There’s no predicting when or how a news item on CNN or in the headlines will strike a personal note. For me, it was the death of two remarkable ladies this past summer. Actually, as the calendar flipped to autumn, the summer of 2007 marked the passing of a number of colorful women who defined a swath of late 20th, century American culture. These included Leona Helmsley, the imperious real estate and hotel maven; Tammy Faye Bakker, the former television evangelist; and Brooke Astor, the centenarian dowager and philanthropist who for half a century embodied Gotham’s better angels. They were scorned, parodied or beloved respectively, but none could be ignored. But I’ll especially miss two other ladies who contributed mightily to making the United States a more civilized, and yes, more beautiful place in the second half of the last century: Beverly Sills and Lady Bird Johnson. While I didn’t know personally either of these charismatic forces of nature, I was privileged to share their air space on occasion. They left an indelible mark.
One cold afternoon in early 1969, the resident assistant of my college dorm came around with some comp tickets to see Beverly Sills in an Opera Company of Boston production of “The Daughter of the Regiment.” Aside from the annual Christmas production of Amahl and the Night Visitors” at the Mosque, I’d never seen an opera and probably had never heard of Sills. The RA could find few takers. Remember that was the Age of Aquarius, and many of my college dorm mates were in a seemingly perpetual hallucinogenic daze. And opera, of course, was considered elitist to us counter-culturalists.

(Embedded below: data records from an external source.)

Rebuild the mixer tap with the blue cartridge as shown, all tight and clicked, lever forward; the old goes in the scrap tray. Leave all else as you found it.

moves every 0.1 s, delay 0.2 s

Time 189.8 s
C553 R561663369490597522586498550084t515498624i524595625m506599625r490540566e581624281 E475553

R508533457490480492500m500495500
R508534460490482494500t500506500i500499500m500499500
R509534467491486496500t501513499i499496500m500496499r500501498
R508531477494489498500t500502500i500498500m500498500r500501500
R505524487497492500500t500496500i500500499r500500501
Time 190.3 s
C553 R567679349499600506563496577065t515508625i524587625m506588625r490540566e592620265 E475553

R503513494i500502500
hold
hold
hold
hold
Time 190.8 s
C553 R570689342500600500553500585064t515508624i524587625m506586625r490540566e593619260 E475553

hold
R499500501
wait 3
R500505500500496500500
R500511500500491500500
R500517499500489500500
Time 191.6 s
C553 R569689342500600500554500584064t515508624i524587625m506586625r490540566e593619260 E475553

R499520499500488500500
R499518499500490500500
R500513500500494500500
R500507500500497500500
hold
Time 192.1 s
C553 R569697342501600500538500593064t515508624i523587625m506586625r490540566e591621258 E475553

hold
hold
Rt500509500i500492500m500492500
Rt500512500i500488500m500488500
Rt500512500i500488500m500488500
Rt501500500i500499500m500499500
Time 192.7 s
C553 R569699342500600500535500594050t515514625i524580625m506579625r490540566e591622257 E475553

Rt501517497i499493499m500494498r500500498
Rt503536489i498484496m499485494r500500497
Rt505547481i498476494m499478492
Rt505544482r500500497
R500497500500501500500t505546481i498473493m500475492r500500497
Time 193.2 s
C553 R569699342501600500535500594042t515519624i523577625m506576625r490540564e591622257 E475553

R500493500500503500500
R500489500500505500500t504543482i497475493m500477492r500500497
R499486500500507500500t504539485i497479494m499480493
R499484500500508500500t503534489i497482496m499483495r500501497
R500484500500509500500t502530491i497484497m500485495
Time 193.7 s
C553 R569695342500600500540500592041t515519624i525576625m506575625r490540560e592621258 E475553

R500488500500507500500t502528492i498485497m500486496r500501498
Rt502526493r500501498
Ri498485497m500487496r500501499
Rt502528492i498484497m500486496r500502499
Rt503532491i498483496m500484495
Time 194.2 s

However, I went with my RA to the opera and found the experience anything but elitist. The Boston opera was homeless at the time, and we found our way to the venue which was in the cavernous and old-school field house at Tufts University in suburban Medford. It had a weathered, wooden basketball court and pull-out bleachers. The walls were dull shiny tiles the color of mustard. The orchestra seats were folding chairs set up on the floor. Our cheap seats were up in the stands.
The jerry-rigged, impossibly shallow stage couldn’t have been 12 feet deep. To compensate, the set (a colorful, storybook castle complete with turrets and crenellation) had been engineered to crawl up the gym wall.
A vigorous overture, then an open antique carriage (I think actually pulled by two horses) rolled down the center aisle. Among its passengers was a grinning and waving Beverly Sills. What an entrance! But it got better with each aria and innovative touch from the late Sarah Caldwell, the opera company’s artistic director (and herself a genius).
After intermission my RA and I returned to our seats and found white cards about the size of typing paper. Printed on these were instructions to hold them at chest length at the end of the final scene when Sills hit a specified spot on stage. The coloratura found her position and hit an improbably high, glorious note. This would have been enough, but at the instant, two enormous French flags were created on both sides of the field house when those in the bleachers held up their red, white and blue cards. Those in the orchestra seats went wild. Sills, taking it as a visual “Thank you,” beamed. Seldom had a prima donna opera and production been so well matched as in this ebullient production. I got goose bumps and became – and remain — an opera aficionado.
Lady Bird Johnson was also theatrical, I suppose. Gracefully becoming first lady in Dallas within hours of riding behind President Kennedy’s open limousine as his head exploded and later, watching her husband’s legacy implode as the Vietnam war escalated took tremendous presence. But Lady Bird Johnson hit even higher perfect pitch with her campaign to beautify America — to clean up the sightlines from highways to landscape and protect open lands. Her genteel conservationism was a powerful harbinger and catalyst of our nation’s evolving environmental movement.
I witnessed Lady Bird Johnson’s zeal – and steeliness (which I suppose all five of these recently deceased women possessed) – one November evening in Richmond in 1985. It was election eve. Her son-in-law, Democrat Chuck Robb, was Virginia’s governor and they both wanted mightily for Attorney General Gerald Baliles to win the gubernatorial election. As a combination get-out-the-vote rally and thank-you party for big campaign givers a reception was held at Virginia House, the great Tudor-style manse in Windsor Farms. Lady Bird was trotted out to rally the troops.
As the party faithful clutched their cocktails below, Lady Bird ascended the elaborately carved hall staircase and positioned herself on a landing. In a voice like soft butter, she told her audience how she had campaigned for her husband’s first congressional campaign in the 1930s. The Texas congressional district was so sprawling, however, they went in separate directions to reach would-be voters. Suddenly, as the sun was setting that election eve the van in which she was riding hit tumbleweeds and the van rolled over and down a steep hill. Unhurt, later that night she and her husband reached each other by phone. “Bird what were you thinking as your vehicle was rolling over and over and over?” he asked her. She replied: “Lyndon, I wish I had voted absentee.”